The first planets in the solar system formed fast and close to the Sun. The rocky planets begin to form closer to the Sun as they cool. As these planets form the materials closer to the Sun accumulate forming the inner planets. Meanwhile those farther away were formed from materials accreted from interplanetary meteoroids or smaller moons of Jupiter. However this isn’t definitive as it’s not possible to predict how planets formed in this way.
Water on the outer planets
The outer planets are thought to be in the ‘habitable zone’ – where liquid water could exist. Their high pressure and higher temperatures mean they are unlikely to have liquid water. But water on the outer planets remains a fascinating mystery. There’s still a lot to learn about the icy worlds. Even the most powerful telescopes aren’t 100% certain that water exists on outer planets so scientists are looking for more evidence.

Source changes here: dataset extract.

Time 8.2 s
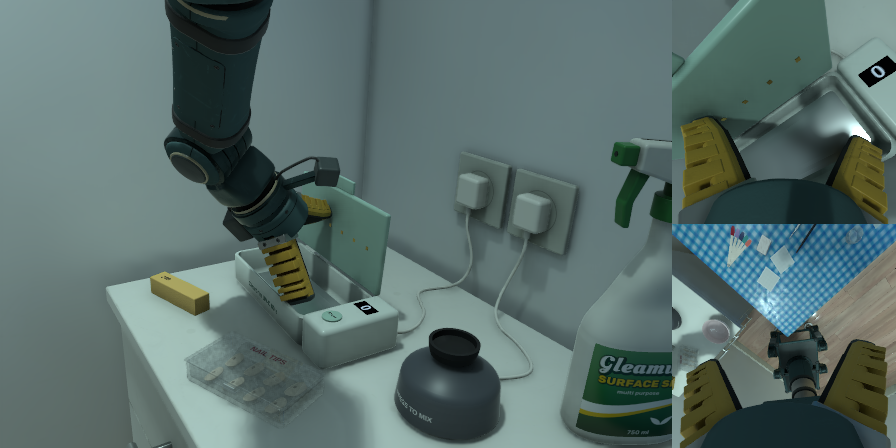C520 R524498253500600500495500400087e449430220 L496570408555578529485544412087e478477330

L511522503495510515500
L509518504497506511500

The outer planets formed in an area of condensed gas far from the Sun. These planets’ moons such as Europa are rich in ice. The ice and dust inside their disks grew to create a larger planet. It is thought that water ice made up most of the solid matter beyond the ice line. Despite this scientists think that the water on the outer planets came from water-bearing asteroids and comets.
The gradient in D/H of water on the outer planets’ surface is the result of radial mixing and re-equilibration between H2 and H2O. Some models predict that water D/H ratios increase monotonically with radial distance. However this is a gross oversimplification. The basic prediction that planetesimals formed further away from the Sun should have a greater concentration of D than H in their water ice is supported by H isotopes.